Author Archives: timouth

Chinasaur

Somewhere I read about the term “disambiguation” as relating to a species moving in to replace another species that had left the environment (extinction). Did I imagine this? Regardless, I like the word. Earlier, I had done an abstract painting that reminded me of a t-rex skeleton giving way to a flying bird, and I called it “Disambiguation”. Other abstracts from that time with a similar color scheme became part of my disambiguation series. Painting colorful fish into that painting made the abstract less ambiguous.

The other day, I played dinosaurs with my grandson, and then did a painting of dinosaurs in the trees, the way I’ve been painting fish into the branches of trees for years. So these themes evolve, too.

Liam brought me a plastic dinosaur and asked what kind it was. I looked on the underside of it to see if there was a name, but the only word there was CHINA. “Oh,” I said, “this is a Chinasaur.”

Art and Math

I was certainly drawing and painting before I could read and write. That was my thing from early on. My own visual language developed over the years, not because I wanted to sell paintings… not even for the compliments I would get on what I created. It was my own means of expression, long before I had words to describe or explain the process or the meaning behind the images.

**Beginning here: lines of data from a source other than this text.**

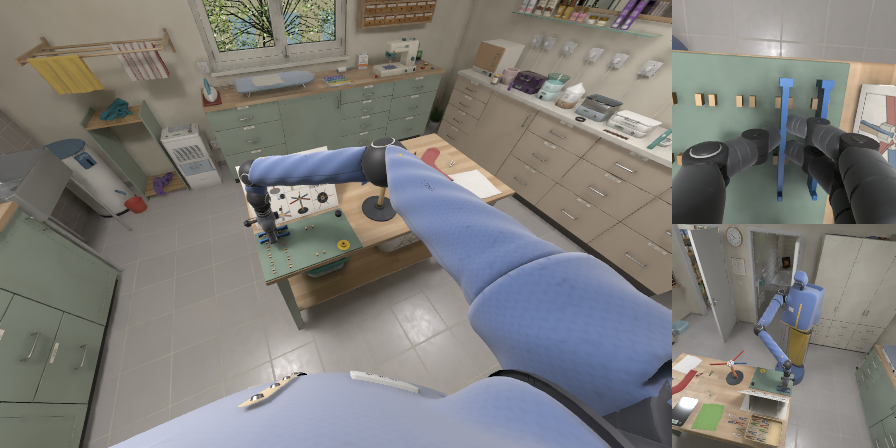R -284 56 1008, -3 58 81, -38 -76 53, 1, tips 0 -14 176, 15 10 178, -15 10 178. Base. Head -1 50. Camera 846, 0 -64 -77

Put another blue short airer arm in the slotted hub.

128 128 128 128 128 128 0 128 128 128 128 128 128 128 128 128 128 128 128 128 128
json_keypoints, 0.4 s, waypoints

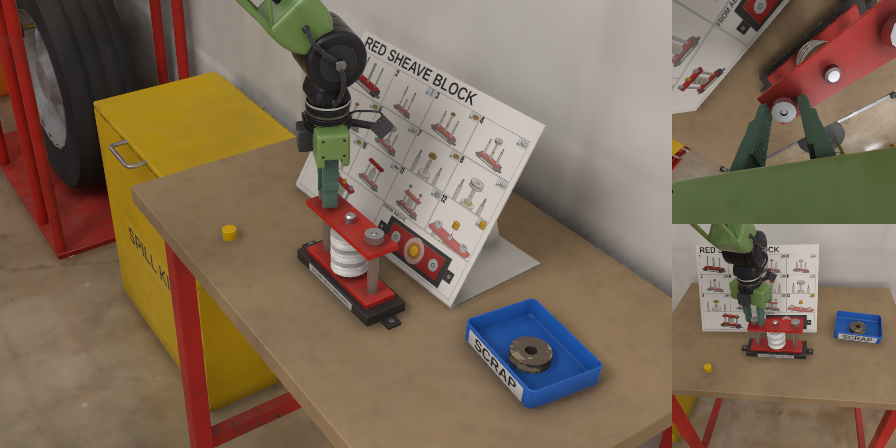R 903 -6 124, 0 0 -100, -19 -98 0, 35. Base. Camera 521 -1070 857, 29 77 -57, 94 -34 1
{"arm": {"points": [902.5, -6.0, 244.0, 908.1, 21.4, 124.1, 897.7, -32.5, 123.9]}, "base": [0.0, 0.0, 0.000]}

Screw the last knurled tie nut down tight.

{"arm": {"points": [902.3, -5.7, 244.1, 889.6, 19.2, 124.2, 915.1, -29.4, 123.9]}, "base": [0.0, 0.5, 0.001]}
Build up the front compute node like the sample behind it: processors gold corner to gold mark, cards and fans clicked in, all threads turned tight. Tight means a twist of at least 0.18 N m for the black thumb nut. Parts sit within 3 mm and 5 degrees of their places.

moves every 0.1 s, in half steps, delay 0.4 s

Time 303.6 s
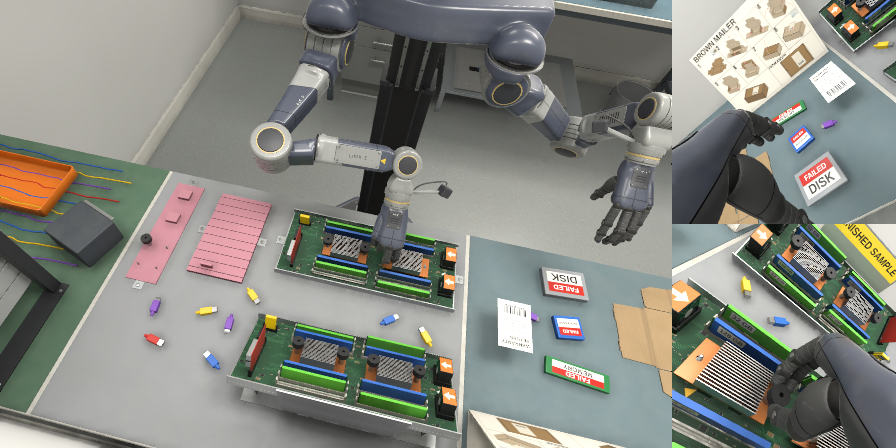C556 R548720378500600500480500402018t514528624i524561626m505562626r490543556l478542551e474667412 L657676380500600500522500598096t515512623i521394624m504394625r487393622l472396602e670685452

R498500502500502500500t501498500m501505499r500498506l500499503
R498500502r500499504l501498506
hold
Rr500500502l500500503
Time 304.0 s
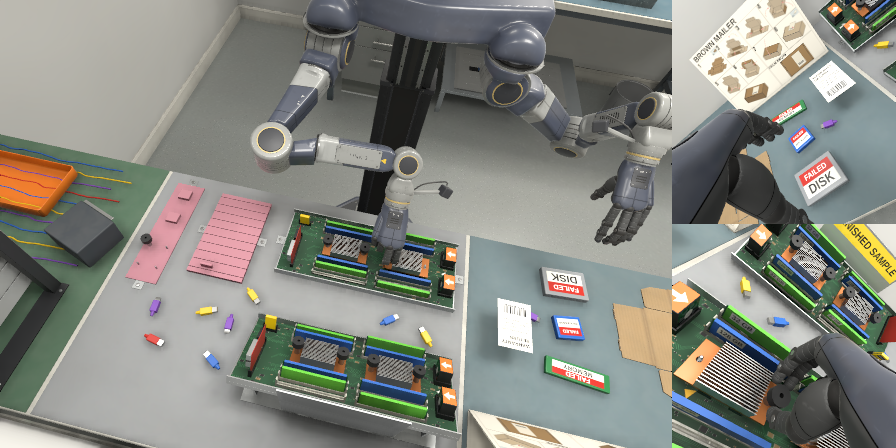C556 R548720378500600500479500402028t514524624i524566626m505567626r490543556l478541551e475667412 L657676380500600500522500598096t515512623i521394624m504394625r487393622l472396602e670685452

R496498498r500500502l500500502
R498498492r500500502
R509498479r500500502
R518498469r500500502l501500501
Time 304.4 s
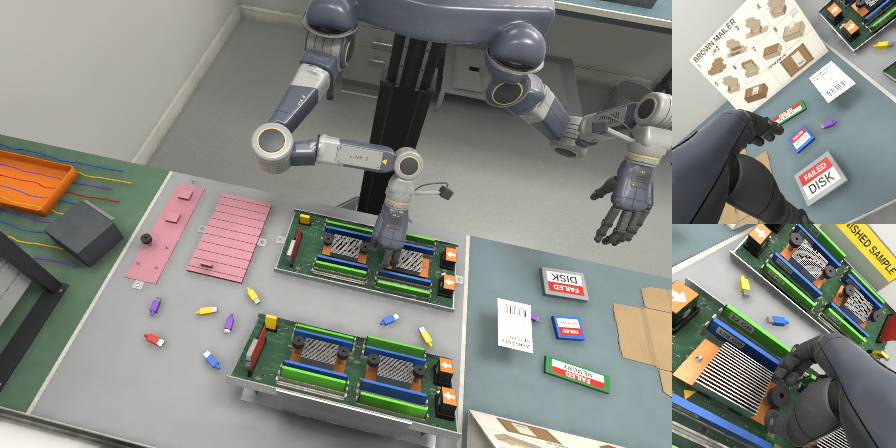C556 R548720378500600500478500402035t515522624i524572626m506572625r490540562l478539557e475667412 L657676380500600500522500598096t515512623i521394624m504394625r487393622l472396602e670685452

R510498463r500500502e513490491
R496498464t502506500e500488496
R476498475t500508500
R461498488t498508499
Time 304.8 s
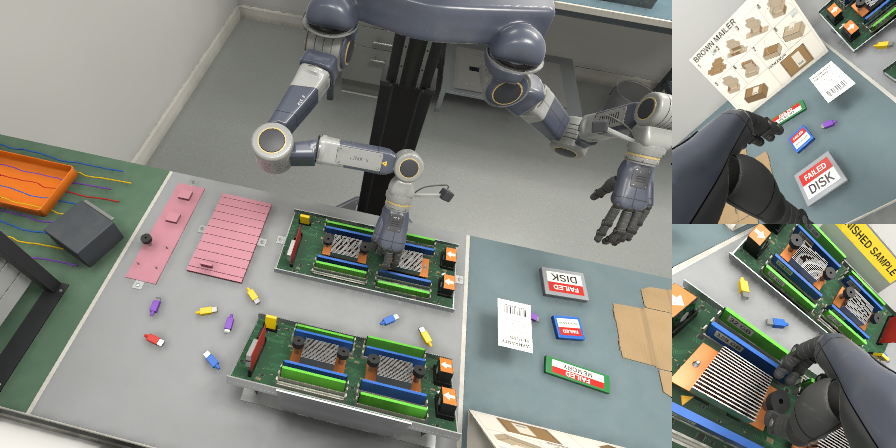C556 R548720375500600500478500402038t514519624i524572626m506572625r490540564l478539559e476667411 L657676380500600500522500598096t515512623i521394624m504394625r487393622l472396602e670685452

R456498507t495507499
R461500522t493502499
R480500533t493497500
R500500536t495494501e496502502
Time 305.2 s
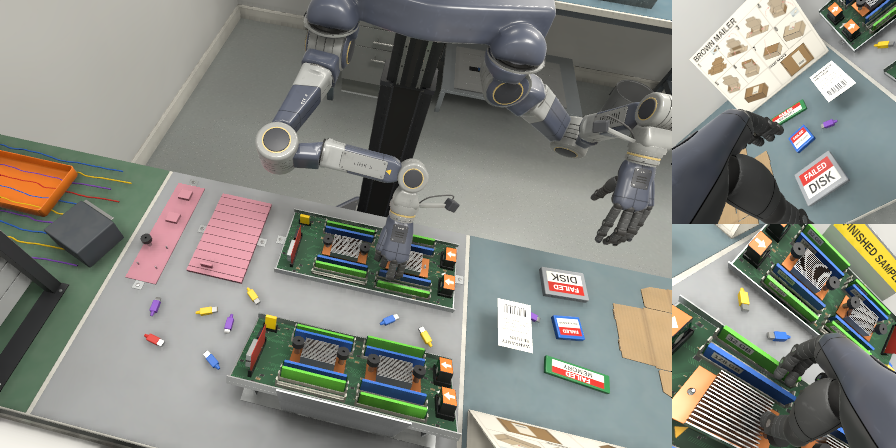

I thought I couldn’t do math. I never memorized my multiplication tables. All through elementary school, Jr. High and High School, even in to college, I believed that I COULD NOT do math. Then, as part of my nursing education, I had to take a math aptitude test. I thought “I might as well just quit now, because I can’t do math.” Then a college counselor shared a book with me called All The Math You’ll Ever Need. I took it home and read it cover to cover, and worked every equation in the book. Then I turned around and aced the test.

The big shock for me was when I realized that art is math. It’s all math. All the drawing I’d been doing my whole life was MATH!

My own misconceptions about myself held me back from achieving what I actually had the ability to do.

I do not want to allow fear to rule my life. I want to do those things that other people might think that I can’t do. More importantly, I want to step out of my comfort zone and do the things that I didn’t believe I could do.